Cocktail of popular drugs may cloud brain

Many people are unaware that dozens of painkillers, antihistamines and psychiatric medications from drugstore staples to popular antidepressants can adversely affect brain function, mostly in the elderly. Regular use of multiple medications that have this effect has been linked to cognitive impairment and memory loss. Called anticholinergics, the drugs block the action of the neurotransmitter acetylcholine, sometimes as a direct action, but often as a side effect. 

Acetylcholine is a chemical messenger with a range of functions in the body, memory production and cognitive function among them. The difficulty for patients is that the effect of anticholinergic drugs is cumulative. Doctors are not always aware of all of the medications their patients take, and they do not always think to review the anticholinergic properties of the ones they prescribe. 

It’s a particular problem for older patients, who are more vulnerable to the effects of these drugs and who tend to take more medicines overall. After following more than 13,000 British men and women or older for two years, researchers found that those taking more than one anticholinergic drug scored lower on tests of cognitive function than those who were not using any such drugs, and that the death rate for the heavy users during the course of the study was 68 per cent higher. 

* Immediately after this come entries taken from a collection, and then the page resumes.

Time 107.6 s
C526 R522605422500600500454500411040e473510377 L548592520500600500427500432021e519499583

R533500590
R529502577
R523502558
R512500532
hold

That finding, reported last July in The Journal of the American Geriatrics Society, stunned the investigators. “So far we can’t tell why they are dying, but it wasn’t because they were sicker or older,” said Dr Malaz A Boustani, director of the Wishard Healthy Aging Brain Center and a scientist at the Regenstrief Institute, both in Indianapolis, who was one of the paper’s authors. “We adjusted for age, gender, race, other medications they were taking, other diseases and social status. We adjusted for everything we could, and that signal did not go away.”